In Doldrums…
C.E. Grundler
I've never been there, not yet at least, but when I was young I read about a region of calm winds, centered slightly north of the equator, known as the Doldrums, where the two belts of trade winds meet and neutralize one another. And while the Hudson River is nowhere near the equator, when I was ten years old and heading out to circle the globe in my eleven foot Snark, (at that age, everything is to scale, including ambition,) the Hudson Doldrums could put a halt to my voyage as effectively as my parents confiscating my centerboard, (their odd but highly effective way of 'grounding' me during the summer.) There I'd sit, glued to the glassy water, set in my fate as surely as the Ancient Mariner.

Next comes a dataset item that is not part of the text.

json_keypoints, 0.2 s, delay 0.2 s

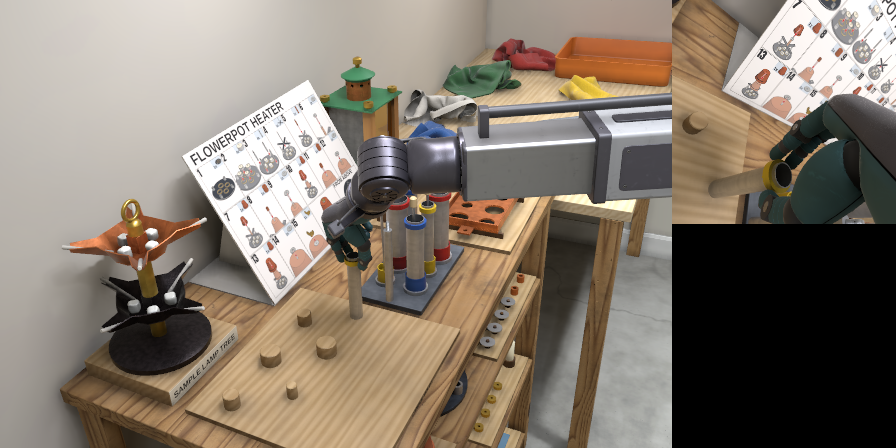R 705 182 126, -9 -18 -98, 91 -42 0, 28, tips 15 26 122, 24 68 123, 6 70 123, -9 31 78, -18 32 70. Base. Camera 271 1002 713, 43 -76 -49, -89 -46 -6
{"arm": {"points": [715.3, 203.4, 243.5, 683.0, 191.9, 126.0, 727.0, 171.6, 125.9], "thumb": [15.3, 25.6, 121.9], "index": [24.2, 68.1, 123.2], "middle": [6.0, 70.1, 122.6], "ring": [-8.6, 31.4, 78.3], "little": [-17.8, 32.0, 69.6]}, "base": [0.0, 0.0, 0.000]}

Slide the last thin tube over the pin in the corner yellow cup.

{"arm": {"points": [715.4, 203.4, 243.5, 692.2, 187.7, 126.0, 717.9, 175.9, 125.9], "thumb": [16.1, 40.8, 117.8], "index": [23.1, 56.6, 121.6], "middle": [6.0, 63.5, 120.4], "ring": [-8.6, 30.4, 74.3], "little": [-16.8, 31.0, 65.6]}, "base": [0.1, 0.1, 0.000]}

All in a hot and copper sky,
The bloody Sun, at noon,
Right up above the mast did stand,
No bigger than the Moon.
Day after day, day after day,
We stuck, nor breath nor motion;
As idle as a painted ship
Upon a painted ocean.
With no wind, my little boat might be trapped for days or weeks under the merciless July sun without making advance. I could run out of RC Cola and Cheez Doodles before ever reaching land-fall, especially if I kept sharing my lunch with the local albatross, (for good luck, of course,) though ultimately if I was adrift for too long or it was getting close to dinner, my parents would send my brother motoring over in the dinghy to tow me in. I don't think they ever realized that I wasn't really looking to be rescued.
For the next twenty years I continued to sail boats that lacked any form of mechanical propulsion. Even when I finally sailed a boat with an outboard on the stern, when the wind left me with an empty sail and no headway, firing up the motor was my absolute last resort. So long as time and safety permitted I'd simply sit, dead in the water. I'd grab a book from the cabin, put my feet up and kick back with that ultimate excuse to relax and go nowhere, my only motion a lazy roll as I drifted with the tide. It was also one of the reasons I preferred to sail alone; if I had any company aboard I'd be met with dismay, frustration or sarcasm.
"This is sailing?"
Actually, yes it is, in the truest sense. To sail is to move in harmony with the waves and the water. Sailing is to take the wind as it comes, to adjust our sails or to simply stare up at them as they hang limp and useless. Sitting in Doldrums, surrounded by that all encompassing stillness, drifting with the flow, lying back and gazing out at the water, scanning for any hint of a breeze stirring the surface… that is, indeed, sailing. Sails may be slack, but winds will return. They always do, and with sailing is an acceptance that there are forces beyond our control.